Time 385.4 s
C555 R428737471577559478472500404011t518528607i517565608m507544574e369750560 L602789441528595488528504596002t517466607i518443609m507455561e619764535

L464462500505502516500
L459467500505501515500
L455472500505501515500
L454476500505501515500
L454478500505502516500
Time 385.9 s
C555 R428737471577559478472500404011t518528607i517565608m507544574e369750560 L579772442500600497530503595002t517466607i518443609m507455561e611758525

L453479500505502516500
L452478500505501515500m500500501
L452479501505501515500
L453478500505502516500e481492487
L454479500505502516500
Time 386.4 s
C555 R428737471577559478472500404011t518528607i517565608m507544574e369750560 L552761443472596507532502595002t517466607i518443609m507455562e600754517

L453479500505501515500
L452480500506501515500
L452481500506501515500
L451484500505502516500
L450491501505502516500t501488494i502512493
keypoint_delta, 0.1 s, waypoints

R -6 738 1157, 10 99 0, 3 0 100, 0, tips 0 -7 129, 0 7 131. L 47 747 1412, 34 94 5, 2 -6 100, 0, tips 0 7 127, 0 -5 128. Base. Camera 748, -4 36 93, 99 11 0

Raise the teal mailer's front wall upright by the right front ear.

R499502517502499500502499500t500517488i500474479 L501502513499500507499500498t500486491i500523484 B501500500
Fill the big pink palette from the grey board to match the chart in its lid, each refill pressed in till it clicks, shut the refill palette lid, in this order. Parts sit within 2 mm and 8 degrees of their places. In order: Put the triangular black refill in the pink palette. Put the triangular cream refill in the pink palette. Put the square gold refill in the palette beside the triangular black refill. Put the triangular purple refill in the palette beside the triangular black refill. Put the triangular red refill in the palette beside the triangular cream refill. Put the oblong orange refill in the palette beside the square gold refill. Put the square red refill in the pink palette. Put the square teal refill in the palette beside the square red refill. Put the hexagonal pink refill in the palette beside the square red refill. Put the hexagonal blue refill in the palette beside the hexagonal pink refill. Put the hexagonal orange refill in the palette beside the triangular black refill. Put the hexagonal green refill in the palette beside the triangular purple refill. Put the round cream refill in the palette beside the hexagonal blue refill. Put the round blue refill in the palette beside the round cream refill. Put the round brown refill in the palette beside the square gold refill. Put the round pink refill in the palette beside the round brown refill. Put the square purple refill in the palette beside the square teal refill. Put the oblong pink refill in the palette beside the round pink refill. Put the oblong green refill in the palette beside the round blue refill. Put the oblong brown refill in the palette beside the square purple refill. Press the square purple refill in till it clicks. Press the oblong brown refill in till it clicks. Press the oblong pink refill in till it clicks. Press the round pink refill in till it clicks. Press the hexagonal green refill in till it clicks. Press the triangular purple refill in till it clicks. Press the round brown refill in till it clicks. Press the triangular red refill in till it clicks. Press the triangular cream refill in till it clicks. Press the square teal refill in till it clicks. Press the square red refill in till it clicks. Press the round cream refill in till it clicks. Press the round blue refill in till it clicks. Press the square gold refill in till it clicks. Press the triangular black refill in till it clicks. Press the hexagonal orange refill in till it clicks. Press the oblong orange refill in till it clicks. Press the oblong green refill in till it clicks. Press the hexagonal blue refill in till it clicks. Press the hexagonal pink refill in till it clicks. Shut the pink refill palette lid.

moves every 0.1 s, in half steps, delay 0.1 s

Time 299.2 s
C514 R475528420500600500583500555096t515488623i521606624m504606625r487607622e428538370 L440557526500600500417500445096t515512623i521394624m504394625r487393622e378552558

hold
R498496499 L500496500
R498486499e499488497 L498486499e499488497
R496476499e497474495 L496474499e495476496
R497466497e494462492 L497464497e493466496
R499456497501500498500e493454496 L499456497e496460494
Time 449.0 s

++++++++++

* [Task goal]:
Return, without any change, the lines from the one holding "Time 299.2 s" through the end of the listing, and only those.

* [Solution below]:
Time 299.2 s
C514 R475528420500600500583500555096t515488623i521606624m504606625r487607622e428538370 L440557526500600500417500445096t515512623i521394624m504394625r487393622e378552558

hold
R498496499 L500496500
R498486499e499488497 L498486499e499488497
R496476499e497474495 L496474499e495476496
R497466497e494462492 L497464497e493466496
R499456497501500498500e493454496 L499456497e496460494
Time 449.0 s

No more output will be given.